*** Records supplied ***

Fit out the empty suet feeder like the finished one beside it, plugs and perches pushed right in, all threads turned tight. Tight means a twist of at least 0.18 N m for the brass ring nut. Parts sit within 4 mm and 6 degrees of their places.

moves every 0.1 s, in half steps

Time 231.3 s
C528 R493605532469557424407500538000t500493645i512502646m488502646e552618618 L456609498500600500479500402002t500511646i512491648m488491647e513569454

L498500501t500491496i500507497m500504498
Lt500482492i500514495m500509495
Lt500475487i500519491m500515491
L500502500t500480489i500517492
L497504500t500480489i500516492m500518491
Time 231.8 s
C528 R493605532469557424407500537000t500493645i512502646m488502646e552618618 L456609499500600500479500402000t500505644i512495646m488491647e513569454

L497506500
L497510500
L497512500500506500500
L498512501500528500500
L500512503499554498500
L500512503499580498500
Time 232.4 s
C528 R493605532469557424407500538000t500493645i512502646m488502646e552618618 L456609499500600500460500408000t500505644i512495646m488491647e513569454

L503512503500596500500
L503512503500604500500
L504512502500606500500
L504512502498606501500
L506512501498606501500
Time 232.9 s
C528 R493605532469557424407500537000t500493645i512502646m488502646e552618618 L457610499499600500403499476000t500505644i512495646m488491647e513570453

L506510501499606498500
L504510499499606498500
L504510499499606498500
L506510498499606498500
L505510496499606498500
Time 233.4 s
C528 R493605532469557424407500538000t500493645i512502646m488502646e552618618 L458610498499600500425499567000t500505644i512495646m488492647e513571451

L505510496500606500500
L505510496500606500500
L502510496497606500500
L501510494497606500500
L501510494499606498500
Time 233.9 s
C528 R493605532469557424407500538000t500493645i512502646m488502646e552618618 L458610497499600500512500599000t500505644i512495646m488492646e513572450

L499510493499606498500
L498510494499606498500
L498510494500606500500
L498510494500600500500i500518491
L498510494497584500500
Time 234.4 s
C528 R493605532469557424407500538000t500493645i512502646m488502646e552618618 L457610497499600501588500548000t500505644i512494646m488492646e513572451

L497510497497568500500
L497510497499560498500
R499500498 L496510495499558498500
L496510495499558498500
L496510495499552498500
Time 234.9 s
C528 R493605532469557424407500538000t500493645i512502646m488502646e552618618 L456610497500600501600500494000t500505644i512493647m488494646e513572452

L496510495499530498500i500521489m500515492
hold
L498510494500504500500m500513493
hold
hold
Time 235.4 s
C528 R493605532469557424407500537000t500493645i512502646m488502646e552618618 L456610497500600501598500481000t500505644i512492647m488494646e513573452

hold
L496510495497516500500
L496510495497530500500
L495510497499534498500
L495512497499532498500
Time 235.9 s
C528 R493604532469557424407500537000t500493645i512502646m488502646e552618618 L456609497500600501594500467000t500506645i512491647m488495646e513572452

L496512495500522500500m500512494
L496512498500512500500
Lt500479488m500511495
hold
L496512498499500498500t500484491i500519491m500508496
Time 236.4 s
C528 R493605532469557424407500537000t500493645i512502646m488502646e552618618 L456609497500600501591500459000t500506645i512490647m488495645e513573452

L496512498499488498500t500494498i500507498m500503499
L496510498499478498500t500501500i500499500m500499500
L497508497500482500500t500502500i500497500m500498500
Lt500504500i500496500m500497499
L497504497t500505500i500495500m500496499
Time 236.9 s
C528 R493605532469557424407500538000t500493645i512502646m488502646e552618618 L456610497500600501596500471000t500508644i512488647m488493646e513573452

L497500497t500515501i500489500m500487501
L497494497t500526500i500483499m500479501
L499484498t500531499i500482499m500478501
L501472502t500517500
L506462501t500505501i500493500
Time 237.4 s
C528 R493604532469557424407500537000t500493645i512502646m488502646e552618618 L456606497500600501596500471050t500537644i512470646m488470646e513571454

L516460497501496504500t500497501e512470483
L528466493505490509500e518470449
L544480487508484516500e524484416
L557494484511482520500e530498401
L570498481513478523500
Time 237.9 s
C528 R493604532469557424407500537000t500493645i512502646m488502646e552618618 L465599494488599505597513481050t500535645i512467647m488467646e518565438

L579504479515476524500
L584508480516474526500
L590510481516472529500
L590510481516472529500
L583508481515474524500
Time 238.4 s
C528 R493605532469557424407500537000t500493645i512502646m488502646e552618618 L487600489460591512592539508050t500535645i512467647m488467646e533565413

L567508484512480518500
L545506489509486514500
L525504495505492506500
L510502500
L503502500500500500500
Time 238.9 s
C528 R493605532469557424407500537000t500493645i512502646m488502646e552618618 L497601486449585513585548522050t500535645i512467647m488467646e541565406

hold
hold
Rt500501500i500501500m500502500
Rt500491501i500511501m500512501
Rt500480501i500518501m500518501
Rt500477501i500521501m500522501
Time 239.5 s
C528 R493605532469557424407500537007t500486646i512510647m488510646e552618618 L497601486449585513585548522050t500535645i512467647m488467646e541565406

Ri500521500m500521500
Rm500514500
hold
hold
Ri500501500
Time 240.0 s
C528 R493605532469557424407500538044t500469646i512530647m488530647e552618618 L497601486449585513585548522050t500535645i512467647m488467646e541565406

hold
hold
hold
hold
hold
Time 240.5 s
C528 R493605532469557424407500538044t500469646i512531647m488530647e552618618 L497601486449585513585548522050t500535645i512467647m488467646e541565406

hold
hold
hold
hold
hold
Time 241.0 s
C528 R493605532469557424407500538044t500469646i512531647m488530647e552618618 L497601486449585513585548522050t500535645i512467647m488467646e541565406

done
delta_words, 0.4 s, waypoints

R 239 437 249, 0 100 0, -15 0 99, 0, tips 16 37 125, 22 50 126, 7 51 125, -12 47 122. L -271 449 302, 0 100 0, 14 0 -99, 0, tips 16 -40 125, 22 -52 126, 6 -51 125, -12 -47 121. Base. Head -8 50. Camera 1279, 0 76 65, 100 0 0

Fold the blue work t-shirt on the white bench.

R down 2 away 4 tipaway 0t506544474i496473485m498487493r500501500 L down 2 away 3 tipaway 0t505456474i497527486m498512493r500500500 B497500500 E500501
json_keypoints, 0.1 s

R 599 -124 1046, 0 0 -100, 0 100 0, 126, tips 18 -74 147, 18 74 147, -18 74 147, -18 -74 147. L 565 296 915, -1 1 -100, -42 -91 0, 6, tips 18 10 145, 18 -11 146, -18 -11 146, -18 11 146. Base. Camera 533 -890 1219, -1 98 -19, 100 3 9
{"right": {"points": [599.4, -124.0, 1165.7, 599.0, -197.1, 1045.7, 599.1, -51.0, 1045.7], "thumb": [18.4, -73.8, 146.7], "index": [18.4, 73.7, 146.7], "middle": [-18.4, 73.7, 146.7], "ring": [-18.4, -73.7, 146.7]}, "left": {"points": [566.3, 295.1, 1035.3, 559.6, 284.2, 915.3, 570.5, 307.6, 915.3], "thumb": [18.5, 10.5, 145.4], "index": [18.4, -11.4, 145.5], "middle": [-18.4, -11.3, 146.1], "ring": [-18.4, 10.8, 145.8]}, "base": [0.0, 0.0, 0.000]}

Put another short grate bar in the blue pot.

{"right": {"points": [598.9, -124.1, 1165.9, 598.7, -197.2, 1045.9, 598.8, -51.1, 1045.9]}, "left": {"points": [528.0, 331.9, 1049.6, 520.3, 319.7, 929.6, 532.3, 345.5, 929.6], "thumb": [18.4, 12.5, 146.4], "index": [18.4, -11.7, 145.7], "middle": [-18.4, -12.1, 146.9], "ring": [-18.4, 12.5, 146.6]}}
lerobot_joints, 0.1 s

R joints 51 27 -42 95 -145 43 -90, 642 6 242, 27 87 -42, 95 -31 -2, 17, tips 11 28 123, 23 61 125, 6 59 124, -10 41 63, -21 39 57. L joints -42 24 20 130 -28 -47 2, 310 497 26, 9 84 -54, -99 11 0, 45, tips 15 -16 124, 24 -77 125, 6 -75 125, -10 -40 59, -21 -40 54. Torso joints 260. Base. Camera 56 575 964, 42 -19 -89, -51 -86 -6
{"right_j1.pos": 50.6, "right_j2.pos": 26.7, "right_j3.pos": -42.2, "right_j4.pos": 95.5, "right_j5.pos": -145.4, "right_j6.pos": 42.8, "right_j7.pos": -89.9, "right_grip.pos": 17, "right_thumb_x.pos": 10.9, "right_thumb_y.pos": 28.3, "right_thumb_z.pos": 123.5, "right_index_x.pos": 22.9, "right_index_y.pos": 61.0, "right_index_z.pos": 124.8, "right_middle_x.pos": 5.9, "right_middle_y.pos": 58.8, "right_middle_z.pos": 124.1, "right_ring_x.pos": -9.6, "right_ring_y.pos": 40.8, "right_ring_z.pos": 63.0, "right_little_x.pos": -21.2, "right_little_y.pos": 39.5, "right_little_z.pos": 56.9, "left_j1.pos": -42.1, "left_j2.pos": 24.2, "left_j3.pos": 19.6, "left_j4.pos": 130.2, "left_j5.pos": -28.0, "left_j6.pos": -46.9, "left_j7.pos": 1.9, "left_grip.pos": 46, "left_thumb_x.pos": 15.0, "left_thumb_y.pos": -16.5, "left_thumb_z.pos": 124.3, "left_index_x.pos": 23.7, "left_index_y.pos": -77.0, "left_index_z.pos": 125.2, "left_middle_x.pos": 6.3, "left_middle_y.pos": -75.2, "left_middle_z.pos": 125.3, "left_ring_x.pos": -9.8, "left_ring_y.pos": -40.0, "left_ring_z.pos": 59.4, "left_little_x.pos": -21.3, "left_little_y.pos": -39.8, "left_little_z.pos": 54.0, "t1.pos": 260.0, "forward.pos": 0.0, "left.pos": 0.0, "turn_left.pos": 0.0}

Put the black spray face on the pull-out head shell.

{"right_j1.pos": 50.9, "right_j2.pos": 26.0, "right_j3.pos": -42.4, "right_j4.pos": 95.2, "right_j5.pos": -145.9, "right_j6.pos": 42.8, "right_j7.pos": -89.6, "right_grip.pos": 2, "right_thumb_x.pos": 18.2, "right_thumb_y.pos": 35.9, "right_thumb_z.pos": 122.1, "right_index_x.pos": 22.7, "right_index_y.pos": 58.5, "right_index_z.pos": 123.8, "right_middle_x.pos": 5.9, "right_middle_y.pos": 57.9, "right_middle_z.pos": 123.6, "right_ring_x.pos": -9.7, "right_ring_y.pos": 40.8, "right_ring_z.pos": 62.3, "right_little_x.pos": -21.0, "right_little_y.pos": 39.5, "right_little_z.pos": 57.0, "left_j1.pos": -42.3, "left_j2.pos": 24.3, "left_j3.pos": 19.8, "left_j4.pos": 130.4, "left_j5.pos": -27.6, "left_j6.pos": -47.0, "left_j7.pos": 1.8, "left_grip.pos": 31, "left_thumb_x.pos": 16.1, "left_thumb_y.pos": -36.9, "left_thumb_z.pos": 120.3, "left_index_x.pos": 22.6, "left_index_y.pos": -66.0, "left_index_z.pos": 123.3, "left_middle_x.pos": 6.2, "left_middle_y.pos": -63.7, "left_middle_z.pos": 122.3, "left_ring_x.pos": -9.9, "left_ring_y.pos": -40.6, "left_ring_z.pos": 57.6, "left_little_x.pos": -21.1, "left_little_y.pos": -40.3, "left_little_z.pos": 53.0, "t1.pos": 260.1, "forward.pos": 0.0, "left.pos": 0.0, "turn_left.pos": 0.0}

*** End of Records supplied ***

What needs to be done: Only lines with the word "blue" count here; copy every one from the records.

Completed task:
Fold the blue work t-shirt on the white bench.
Put another short grate bar in the blue pot.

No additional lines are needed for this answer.